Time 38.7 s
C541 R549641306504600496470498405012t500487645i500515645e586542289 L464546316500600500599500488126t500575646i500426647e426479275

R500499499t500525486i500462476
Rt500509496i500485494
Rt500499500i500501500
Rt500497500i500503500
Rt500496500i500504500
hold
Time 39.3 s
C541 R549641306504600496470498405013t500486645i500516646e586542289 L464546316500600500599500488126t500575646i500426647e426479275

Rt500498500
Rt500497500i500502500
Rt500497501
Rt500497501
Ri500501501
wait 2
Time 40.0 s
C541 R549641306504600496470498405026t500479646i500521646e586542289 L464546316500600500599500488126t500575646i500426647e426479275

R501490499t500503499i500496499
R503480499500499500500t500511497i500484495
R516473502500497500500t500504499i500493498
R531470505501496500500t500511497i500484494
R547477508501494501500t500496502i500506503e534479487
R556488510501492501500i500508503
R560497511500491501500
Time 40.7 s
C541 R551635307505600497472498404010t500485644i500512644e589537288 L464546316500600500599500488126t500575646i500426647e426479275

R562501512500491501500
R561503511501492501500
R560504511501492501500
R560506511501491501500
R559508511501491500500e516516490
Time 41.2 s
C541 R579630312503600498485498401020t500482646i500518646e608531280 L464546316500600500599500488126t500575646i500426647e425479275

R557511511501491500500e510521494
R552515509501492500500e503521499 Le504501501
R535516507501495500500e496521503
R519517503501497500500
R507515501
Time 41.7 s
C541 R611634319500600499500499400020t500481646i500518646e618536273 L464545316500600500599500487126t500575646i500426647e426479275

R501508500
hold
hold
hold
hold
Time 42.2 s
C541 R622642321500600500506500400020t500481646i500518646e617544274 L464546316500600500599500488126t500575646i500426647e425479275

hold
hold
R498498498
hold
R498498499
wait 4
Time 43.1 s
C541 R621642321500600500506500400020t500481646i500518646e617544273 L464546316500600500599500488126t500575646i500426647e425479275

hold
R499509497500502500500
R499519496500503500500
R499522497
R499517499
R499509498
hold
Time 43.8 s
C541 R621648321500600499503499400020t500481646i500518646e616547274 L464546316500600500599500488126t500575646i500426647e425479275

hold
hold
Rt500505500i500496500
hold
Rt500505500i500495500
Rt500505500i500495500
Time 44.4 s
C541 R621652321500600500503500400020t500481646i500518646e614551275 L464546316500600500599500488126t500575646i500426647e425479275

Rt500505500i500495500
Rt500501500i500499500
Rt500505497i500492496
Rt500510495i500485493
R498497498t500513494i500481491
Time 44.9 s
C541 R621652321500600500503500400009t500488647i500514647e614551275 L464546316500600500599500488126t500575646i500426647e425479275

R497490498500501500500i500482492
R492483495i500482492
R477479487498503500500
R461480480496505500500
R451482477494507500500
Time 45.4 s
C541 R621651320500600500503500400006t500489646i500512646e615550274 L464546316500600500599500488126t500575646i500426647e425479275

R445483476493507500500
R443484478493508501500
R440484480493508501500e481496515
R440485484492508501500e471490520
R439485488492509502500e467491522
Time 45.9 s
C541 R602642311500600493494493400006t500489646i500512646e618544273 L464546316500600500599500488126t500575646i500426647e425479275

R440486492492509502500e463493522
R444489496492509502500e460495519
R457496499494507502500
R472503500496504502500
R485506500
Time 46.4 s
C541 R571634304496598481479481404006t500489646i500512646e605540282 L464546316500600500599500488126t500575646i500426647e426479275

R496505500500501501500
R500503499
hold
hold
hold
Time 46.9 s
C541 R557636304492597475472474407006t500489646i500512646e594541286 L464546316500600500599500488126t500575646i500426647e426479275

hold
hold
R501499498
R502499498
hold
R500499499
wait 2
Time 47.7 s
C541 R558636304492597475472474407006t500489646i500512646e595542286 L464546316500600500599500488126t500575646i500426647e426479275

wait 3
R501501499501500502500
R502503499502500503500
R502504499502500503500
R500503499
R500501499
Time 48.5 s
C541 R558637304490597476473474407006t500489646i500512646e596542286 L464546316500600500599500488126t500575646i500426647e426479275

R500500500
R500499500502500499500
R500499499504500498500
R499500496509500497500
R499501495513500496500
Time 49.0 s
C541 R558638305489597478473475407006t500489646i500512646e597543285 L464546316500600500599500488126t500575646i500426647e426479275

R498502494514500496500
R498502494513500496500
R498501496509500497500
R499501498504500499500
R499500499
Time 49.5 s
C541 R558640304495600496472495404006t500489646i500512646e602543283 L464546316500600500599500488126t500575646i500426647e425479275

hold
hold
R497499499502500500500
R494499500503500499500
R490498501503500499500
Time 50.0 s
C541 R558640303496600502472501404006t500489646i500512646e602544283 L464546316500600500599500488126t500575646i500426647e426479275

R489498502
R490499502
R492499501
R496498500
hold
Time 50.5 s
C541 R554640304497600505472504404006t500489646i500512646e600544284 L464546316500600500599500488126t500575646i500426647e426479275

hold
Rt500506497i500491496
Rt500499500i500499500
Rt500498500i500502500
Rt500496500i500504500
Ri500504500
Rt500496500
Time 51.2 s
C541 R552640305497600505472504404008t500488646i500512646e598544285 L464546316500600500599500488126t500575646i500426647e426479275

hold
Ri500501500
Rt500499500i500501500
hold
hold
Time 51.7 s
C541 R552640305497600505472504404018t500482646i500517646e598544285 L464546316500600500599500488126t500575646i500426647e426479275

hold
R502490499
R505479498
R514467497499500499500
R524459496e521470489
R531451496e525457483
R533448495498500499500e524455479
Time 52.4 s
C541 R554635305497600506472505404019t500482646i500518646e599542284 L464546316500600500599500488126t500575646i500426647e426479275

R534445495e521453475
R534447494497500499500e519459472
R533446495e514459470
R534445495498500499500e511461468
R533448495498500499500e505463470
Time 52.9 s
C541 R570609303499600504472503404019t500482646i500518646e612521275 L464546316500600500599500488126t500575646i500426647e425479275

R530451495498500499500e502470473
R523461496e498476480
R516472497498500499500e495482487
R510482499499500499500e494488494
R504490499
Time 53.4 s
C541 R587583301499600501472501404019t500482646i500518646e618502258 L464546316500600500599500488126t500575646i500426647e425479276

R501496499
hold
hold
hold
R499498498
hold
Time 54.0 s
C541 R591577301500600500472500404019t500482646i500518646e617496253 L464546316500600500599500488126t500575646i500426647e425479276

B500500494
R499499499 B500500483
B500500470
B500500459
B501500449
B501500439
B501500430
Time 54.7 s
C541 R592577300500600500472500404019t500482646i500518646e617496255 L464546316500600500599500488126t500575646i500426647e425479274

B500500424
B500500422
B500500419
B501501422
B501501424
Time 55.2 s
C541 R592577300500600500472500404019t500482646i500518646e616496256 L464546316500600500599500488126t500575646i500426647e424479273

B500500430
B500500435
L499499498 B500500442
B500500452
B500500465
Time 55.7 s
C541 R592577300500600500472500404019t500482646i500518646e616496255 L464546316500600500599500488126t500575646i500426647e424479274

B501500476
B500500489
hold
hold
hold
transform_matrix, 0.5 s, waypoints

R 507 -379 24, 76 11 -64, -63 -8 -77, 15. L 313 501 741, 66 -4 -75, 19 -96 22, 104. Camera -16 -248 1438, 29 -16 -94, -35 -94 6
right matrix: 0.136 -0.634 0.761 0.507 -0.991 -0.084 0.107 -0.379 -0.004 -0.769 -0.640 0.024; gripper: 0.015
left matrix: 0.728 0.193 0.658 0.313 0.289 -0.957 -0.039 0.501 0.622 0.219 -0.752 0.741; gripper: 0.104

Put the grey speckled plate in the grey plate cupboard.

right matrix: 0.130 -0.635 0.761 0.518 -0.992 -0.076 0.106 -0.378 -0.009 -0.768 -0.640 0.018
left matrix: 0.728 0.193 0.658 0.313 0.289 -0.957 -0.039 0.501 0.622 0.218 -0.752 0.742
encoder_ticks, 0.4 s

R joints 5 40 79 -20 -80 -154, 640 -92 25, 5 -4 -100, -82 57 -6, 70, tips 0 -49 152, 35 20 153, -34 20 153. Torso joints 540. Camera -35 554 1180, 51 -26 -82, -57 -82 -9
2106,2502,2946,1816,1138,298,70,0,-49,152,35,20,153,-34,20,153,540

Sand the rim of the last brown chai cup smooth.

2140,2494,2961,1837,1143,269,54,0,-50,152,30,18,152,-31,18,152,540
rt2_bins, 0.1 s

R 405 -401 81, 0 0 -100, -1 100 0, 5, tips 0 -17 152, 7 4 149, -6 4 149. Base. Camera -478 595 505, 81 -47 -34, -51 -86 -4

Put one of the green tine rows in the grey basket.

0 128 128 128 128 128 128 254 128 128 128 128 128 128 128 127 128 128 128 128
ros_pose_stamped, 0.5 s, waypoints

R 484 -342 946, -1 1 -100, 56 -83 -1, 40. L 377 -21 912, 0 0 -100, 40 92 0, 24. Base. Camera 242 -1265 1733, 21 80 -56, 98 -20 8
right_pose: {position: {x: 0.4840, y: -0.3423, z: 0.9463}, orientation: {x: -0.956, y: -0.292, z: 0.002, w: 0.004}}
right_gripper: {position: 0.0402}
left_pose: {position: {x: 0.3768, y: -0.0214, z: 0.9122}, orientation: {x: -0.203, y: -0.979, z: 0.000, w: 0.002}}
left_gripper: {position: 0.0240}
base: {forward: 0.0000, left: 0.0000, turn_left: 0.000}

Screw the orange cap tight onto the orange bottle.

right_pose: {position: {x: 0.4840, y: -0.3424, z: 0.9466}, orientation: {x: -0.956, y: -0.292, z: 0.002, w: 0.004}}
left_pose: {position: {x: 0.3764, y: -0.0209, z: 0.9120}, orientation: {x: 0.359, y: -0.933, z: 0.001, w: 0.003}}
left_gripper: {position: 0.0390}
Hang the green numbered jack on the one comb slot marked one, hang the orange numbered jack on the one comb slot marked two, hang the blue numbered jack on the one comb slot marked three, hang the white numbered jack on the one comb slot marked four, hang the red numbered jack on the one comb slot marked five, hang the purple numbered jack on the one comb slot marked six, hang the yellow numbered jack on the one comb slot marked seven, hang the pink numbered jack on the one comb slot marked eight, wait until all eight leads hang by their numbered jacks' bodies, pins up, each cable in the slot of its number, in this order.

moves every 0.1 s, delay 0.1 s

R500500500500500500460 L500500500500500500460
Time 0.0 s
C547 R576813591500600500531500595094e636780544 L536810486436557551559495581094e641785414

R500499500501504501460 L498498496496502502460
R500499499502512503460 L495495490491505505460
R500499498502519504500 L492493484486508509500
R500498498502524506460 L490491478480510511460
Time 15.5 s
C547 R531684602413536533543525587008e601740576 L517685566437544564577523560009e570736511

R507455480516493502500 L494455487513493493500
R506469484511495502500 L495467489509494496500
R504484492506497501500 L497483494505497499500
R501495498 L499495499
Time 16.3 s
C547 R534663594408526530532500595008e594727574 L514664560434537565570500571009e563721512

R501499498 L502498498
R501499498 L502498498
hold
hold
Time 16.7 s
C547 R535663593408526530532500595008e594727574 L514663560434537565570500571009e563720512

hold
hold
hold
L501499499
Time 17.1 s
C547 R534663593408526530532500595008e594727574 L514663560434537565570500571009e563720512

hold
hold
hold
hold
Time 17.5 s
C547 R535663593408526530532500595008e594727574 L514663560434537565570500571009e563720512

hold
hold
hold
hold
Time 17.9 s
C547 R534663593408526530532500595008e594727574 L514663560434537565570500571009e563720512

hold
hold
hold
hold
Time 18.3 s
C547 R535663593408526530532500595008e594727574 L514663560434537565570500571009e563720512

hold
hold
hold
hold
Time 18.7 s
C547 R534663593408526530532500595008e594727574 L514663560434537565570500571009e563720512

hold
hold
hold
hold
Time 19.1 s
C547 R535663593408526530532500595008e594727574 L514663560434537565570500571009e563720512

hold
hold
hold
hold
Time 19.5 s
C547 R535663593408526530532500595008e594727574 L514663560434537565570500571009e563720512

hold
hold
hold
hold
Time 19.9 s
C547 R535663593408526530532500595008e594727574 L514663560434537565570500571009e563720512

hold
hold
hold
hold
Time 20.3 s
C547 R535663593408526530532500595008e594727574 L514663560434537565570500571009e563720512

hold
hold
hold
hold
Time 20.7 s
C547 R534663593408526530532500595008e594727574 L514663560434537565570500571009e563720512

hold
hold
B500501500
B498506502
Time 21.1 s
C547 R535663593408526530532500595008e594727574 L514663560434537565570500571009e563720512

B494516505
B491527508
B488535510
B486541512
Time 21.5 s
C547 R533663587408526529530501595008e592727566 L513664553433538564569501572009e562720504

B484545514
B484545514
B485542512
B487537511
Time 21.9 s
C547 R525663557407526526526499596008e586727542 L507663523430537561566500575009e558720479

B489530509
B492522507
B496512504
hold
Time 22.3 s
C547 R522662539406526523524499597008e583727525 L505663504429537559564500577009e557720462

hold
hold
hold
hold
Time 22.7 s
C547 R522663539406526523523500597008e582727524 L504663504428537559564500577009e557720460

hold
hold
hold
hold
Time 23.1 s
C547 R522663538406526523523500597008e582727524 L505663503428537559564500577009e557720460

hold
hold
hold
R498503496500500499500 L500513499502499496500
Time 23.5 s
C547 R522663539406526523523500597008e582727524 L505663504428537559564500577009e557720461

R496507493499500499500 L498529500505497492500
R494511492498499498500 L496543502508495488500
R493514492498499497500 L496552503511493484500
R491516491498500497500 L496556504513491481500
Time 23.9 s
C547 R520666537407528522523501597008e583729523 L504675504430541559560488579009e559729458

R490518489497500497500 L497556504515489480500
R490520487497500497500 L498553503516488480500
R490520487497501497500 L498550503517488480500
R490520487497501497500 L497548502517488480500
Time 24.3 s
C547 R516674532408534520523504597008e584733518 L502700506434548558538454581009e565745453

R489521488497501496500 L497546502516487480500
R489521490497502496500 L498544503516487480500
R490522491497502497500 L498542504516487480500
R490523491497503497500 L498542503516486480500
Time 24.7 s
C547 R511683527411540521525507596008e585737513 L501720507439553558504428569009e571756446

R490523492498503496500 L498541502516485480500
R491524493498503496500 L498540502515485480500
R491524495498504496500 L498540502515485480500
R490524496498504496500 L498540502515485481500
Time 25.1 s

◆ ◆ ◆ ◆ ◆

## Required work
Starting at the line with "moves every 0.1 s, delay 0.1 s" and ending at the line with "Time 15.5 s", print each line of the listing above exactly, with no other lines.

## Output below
moves every 0.1 s, delay 0.1 s

R500500500500500500460 L500500500500500500460
Time 0.0 s
C547 R576813591500600500531500595094e636780544 L536810486436557551559495581094e641785414

R500499500501504501460 L498498496496502502460
R500499499502512503460 L495495490491505505460
R500499498502519504500 L492493484486508509500
R500498498502524506460 L490491478480510511460
Time 15.5 s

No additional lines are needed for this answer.